Likewise, when Congress established the Medicare and Medicaid programs, it granted the secretary of health and human services authority to require facilities to meet requirements deemed "necessary in the interest of the health and safety." There are ample reasons to support the conclusion that vaccinations are necessary for the safe operation of participating facilities: the vulnerability of residents, the need for a healthy workforce, and the unique effectiveness of vaccines.

"There are good reasons Congress has chosen to delegate broad regulatory powers to agencies," the trio argued.

Unlike career agency professionals—who have the expertise and the ability to respond "more quickly [and] with more flexibility... than the legislative process allows"—lawmakers, who "cannot foresee the broad range of risks Americans will face," are ill-positioned to act on "rapidly changing and complex scientific information needed to make wise regulatory decisions," they wrote.

"The need to act rapidly is especially important in a health emergency," they added. "If the high court were to curb federal public health powers now, it could prove ruinous when the next crisis strikes."

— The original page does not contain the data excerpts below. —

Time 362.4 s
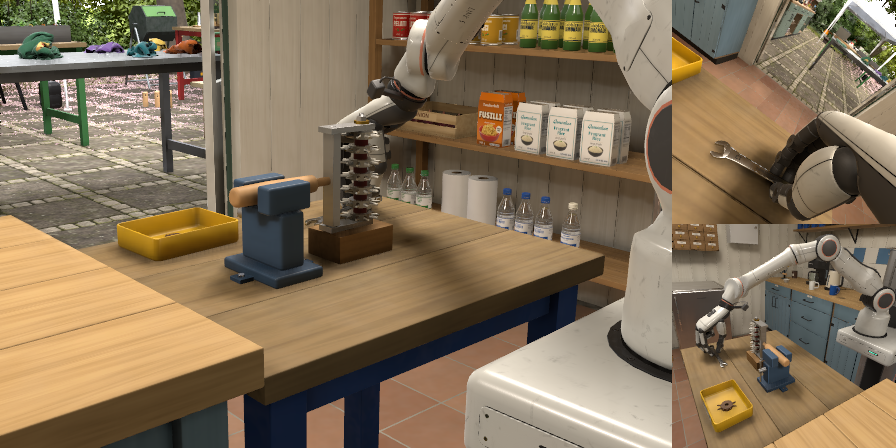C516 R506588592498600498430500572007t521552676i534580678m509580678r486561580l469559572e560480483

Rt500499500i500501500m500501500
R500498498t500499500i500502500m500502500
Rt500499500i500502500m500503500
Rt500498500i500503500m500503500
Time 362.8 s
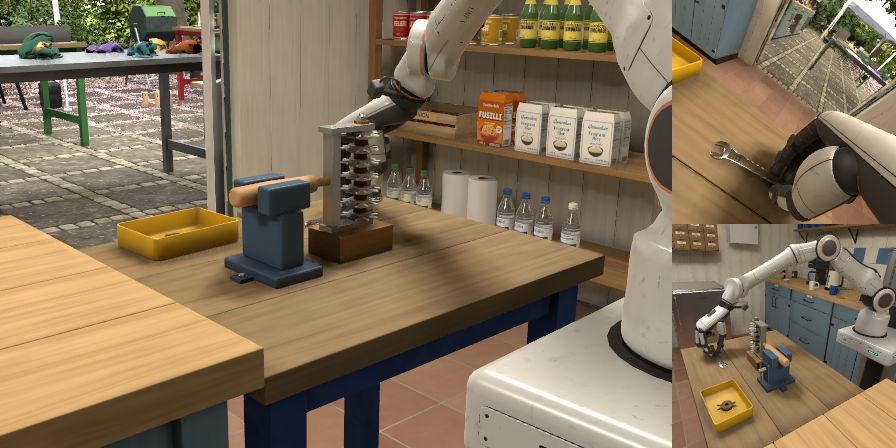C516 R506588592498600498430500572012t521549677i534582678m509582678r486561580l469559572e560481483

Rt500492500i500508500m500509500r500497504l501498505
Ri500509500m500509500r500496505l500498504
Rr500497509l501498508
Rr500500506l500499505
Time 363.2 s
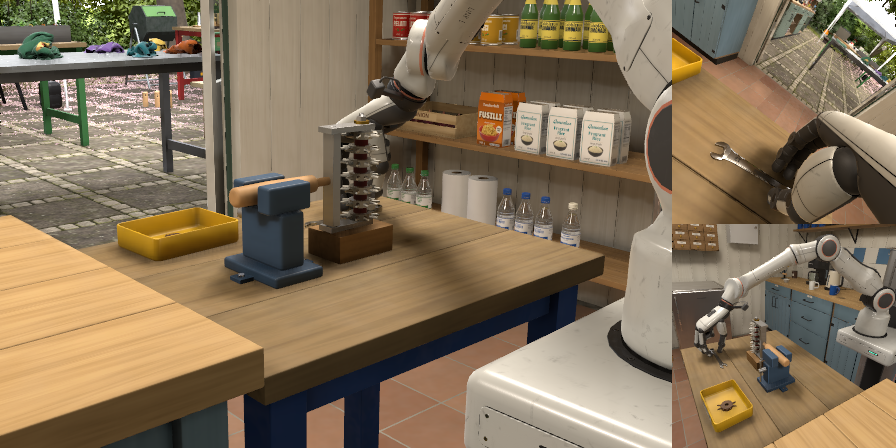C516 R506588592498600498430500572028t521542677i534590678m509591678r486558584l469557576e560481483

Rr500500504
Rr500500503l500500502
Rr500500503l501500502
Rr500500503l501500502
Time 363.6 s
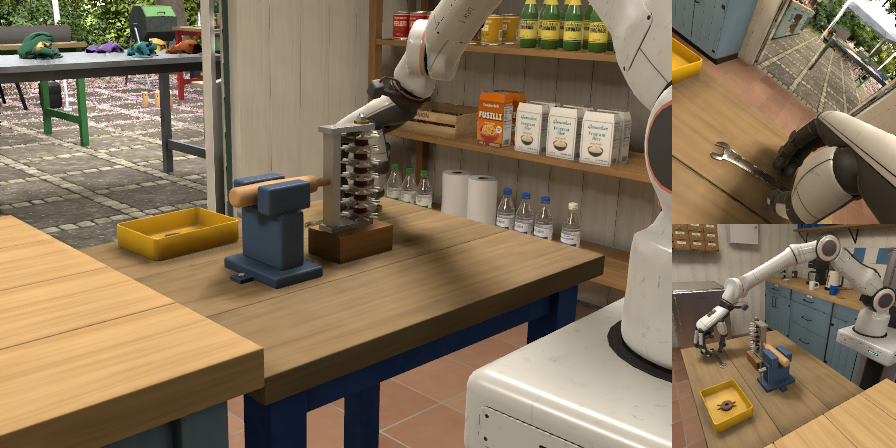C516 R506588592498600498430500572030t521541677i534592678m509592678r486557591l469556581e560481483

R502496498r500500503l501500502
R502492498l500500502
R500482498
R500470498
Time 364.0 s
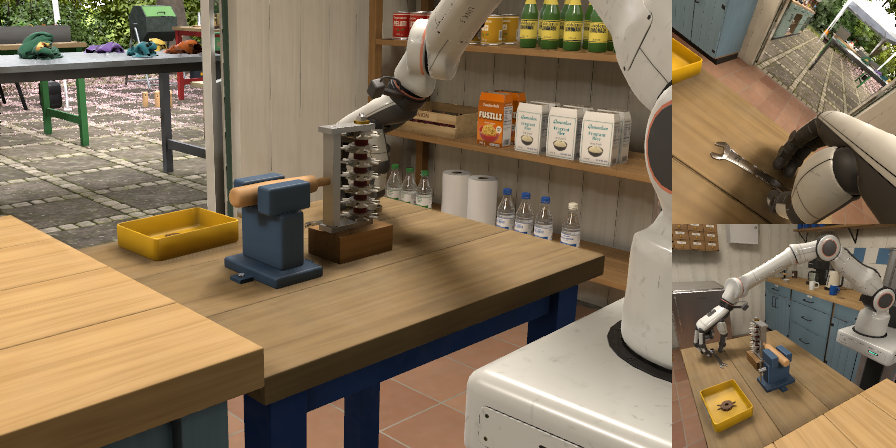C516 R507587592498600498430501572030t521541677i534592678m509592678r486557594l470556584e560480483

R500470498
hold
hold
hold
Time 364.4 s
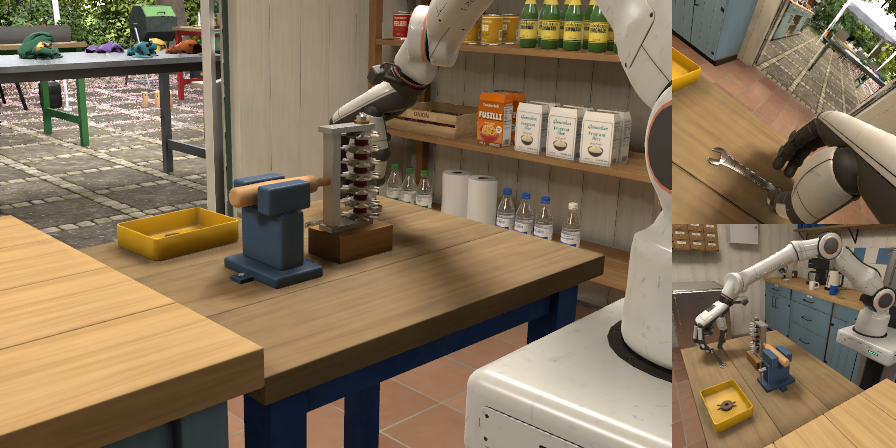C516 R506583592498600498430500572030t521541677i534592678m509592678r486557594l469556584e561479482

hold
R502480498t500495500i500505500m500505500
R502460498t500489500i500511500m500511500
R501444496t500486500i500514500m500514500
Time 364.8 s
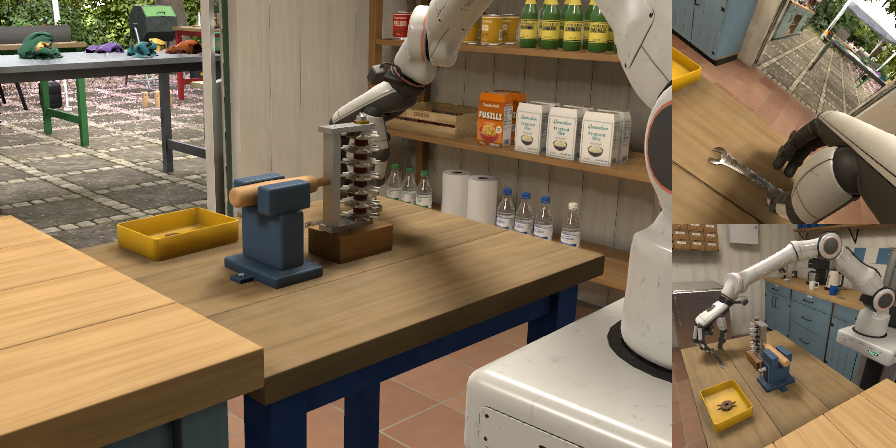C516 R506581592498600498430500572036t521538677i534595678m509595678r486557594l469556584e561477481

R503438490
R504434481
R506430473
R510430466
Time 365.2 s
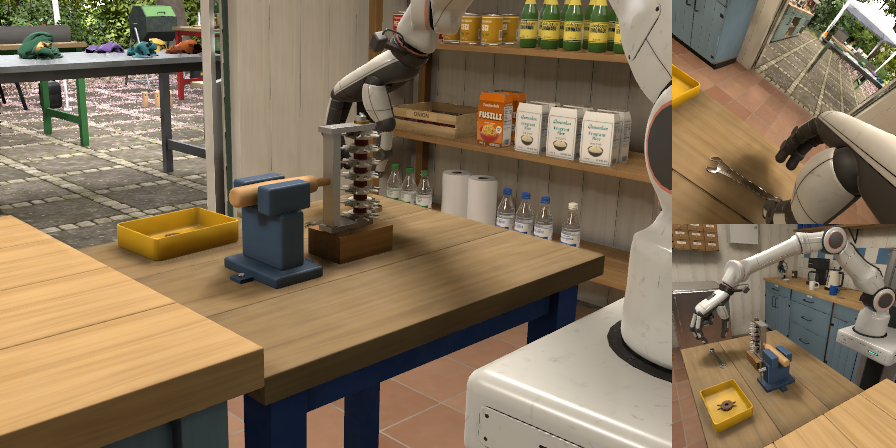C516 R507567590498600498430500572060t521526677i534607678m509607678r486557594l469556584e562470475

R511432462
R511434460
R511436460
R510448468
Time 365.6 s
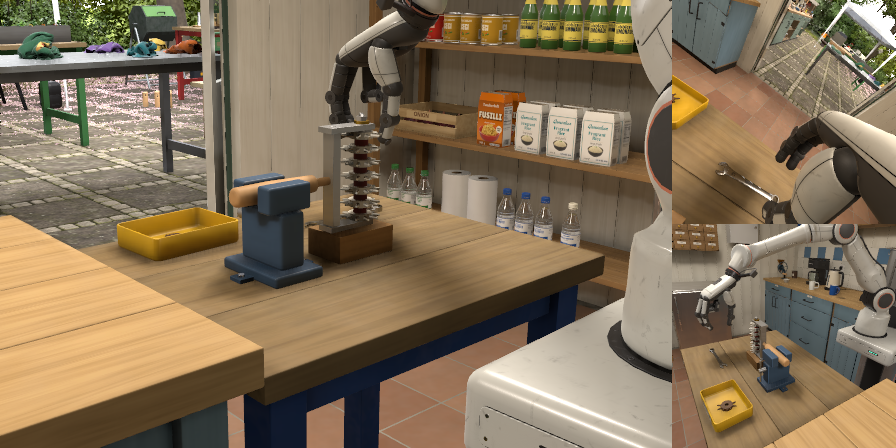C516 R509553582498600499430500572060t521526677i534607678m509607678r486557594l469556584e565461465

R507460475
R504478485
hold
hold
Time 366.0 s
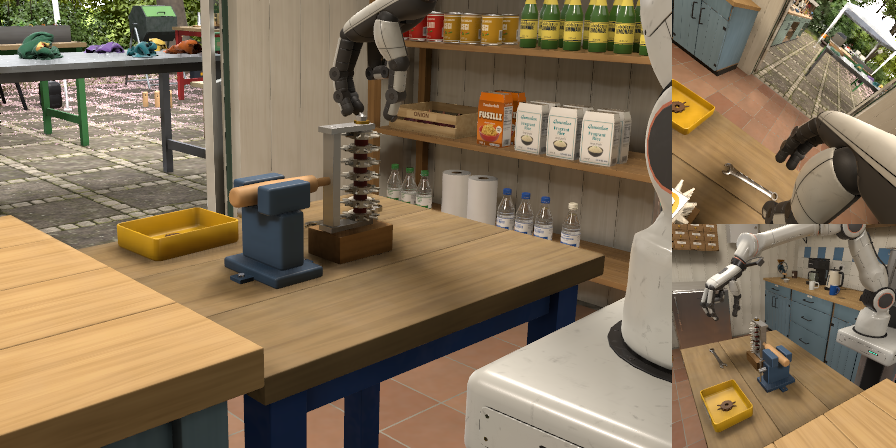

On top of the potential epidemiological consequences associated with the impending decision, Millhiser argued in Vox that democracy itself is at stake in the Supreme Court's vaccine cases.

"The premise of any democratic republic is that there are some decisions that must be made collectively, and that these decisions are legitimate because they are made by elected officials," wrote Millhiser.

"The justices' commitment to the idea that the right to govern flows from the will of the people" will be tested when the Supreme Court hears Biden v. Missouri and National Federation of Independent Business v. Department of Labor, he continued.

U.S. vaccination policy, noted Millhiser, "will either be made by the man chosen by the American people, or the Supreme Court will wrest that decision away from him and give it to themselves."

"This is not democracy," Millhiser argued. "It is a decision to replace the judgment of men and women elected to make life-and-death decisions with the views of a few unelected lawyers."

Kagan concurred. "Who decides?" she asked Friday. "Should it be the agency full of expert policymakers, politically accountable to the president?... Or courts can decide."

"Courts are not politically accountable," said Kagan. "Courts have no epidemiological expertise. Why in the world would courts decide this question?"